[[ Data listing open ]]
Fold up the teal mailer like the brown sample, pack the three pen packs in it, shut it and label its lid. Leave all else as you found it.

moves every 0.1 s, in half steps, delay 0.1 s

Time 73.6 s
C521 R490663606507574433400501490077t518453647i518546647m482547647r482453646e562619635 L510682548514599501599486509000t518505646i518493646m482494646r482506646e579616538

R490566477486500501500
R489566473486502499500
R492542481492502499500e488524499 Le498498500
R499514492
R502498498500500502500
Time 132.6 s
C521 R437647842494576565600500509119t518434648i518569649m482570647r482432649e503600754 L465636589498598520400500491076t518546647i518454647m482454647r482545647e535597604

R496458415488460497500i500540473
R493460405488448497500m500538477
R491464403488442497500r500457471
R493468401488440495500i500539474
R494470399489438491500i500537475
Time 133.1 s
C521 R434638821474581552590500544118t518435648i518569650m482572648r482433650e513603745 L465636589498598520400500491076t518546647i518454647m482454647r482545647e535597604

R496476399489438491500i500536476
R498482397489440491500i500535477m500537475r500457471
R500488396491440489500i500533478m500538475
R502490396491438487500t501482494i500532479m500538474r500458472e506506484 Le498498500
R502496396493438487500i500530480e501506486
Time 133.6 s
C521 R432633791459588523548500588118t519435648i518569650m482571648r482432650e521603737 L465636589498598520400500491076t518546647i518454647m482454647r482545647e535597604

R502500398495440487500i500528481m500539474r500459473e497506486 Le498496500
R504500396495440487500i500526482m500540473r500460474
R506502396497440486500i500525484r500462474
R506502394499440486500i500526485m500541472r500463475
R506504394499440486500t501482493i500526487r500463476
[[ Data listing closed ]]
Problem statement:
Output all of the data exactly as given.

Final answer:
Fold up the teal mailer like the brown sample, pack the three pen packs in it, shut it and label its lid. Leave all else as you found it.

moves every 0.1 s, in half steps, delay 0.1 s

Time 73.6 s
C521 R490663606507574433400501490077t518453647i518546647m482547647r482453646e562619635 L510682548514599501599486509000t518505646i518493646m482494646r482506646e579616538

R490566477486500501500
R489566473486502499500
R492542481492502499500e488524499 Le498498500
R499514492
R502498498500500502500
Time 132.6 s
C521 R437647842494576565600500509119t518434648i518569649m482570647r482432649e503600754 L465636589498598520400500491076t518546647i518454647m482454647r482545647e535597604

R496458415488460497500i500540473
R493460405488448497500m500538477
R491464403488442497500r500457471
R493468401488440495500i500539474
R494470399489438491500i500537475
Time 133.1 s
C521 R434638821474581552590500544118t518435648i518569650m482572648r482433650e513603745 L465636589498598520400500491076t518546647i518454647m482454647r482545647e535597604

R496476399489438491500i500536476
R498482397489440491500i500535477m500537475r500457471
R500488396491440489500i500533478m500538475
R502490396491438487500t501482494i500532479m500538474r500458472e506506484 Le498498500
R502496396493438487500i500530480e501506486
Time 133.6 s
C521 R432633791459588523548500588118t519435648i518569650m482571648r482432650e521603737 L465636589498598520400500491076t518546647i518454647m482454647r482545647e535597604

R502500398495440487500i500528481m500539474r500459473e497506486 Le498496500
R504500396495440487500i500526482m500540473r500460474
R506502396497440486500i500525484r500462474
R506502394499440486500i500526485m500541472r500463475
R506504394499440486500t501482493i500526487r500463476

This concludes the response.